Mais rapidement la sociologie du vieillissement a été traversée par les débats qui agitaient la sociologie française en général. Pierre Bourdieu a estimé que l’âge était « une donnée biologique socialement manipulée et manipulable », que « les divisions entre les âges (étaient) arbitraires » et que « la frontière entre la jeunesse et la vieillesse (était) dans toutes les sociétés un enjeu de luttes ». En 1984, il signe un article intitulé « La jeunesse n’est qu’un mot ». De la même façon, on peut soutenir que si, avec la retraite, la vieillesse est devenue une étape spécifique de la vie, elle n’en reste pas moins une catégorie très disparate marquée par de profondes inégalités sociales et culturelles. Au même moment, en 1967, un sociologue comme Edgar Morin dans son fameux ouvrage « La métamorphose de Plodémet » va poser les premiers jalons de la sociologie des âges et des rapports entre générations… Puis, à partir des années 2000, un réseau plus dense et nombreux de sociologues du vieillissement a émergé.

Le MMR  : Si vous aviez trois sujets qu’en qualité de sociologue vous auriez à privilégier aujourd’hui, quels seraient-ils ?

V.C. : Le premier sujet majeur, c’est l’âgisme. Je pense que notre société est plus âgiste aujourd’hui qu’elle ne l’était au début du XIXème siècle. L’âgisme c’est d’abord ce regard dépréciatif que nous portons sur les corps âgés dégradés et infirmes. Or, les travaux sur l’âgisme sont beaucoup plus développés en Belgique par exemple qu’en France.

Françoise Cribier a montré comment dans les années 70 les premières générations de retraités ont inventé la retraite. A nous aujourd’hui d’inventer la période du grand âge.
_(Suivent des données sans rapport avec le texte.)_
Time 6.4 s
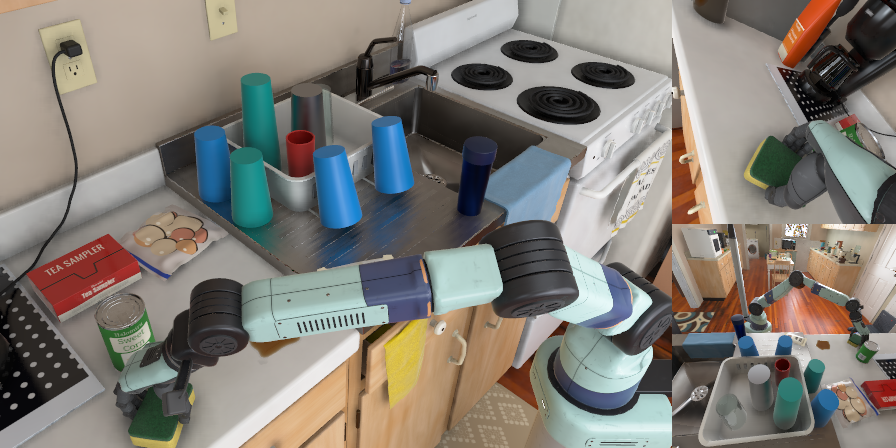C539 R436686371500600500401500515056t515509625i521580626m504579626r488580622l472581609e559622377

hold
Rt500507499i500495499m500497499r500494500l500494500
C’est une période inédite caractérisée par un « vieillissement dans le vieillissement ». Quand la question dans les années 70 était de savoir comment les gens allaient occuper cette nouvelle période d’inactivité, celle des prochaines années consistera à savoir ce que nous voulons faire de l’allongement de la vie qui se présente à nous.

Le deuxième enjeu, c’est l’habitat intermédiaire. Nous sommes face à une tendance forte qui consiste à trouver des alternatives au domicile ou à l’Ehpad. Je pense notamment aux travaux de la sociologue Anne Labit sur les nouvelles formes d’habitat, participatives, solidaires ou auto-gérées.

Enfin, je considère l’intergénérationnel comme le troisième grand défi. Jamais nous n’aurons vécu dans une société où cohabitent des gens aussi différents en âge. Plus que l’intergénérationnel d’ailleurs, c’est d’une société plurigénérationnelle dont il faut parler qui doit amener à trouver un juste équilibre entre l’entre soi générationnel et l’ouverture intergénérationnelle.

Le MMR  : Au moment où les pouvoirs publics parlent de loi et de réformes, à quoi peuvent servir les sociologues pour aider à voir de quoi sera fait demain ?

V.C. : Je ne crois pas à la sociologie prospective. Les sociologues analysent la société présente ou la façon dont elle a évolué au cours des précédentes années. La sociologie que je pratique est du côté des gens, c’est une sociologie de l’expérience. Si nous avons quelque chose à apporter aux professionnels et aux politiques, c’est de leur donner à voir comment les personnes vivent les dispositifs qui leur sont proposés. Je plaide pour une sociologie compréhensive.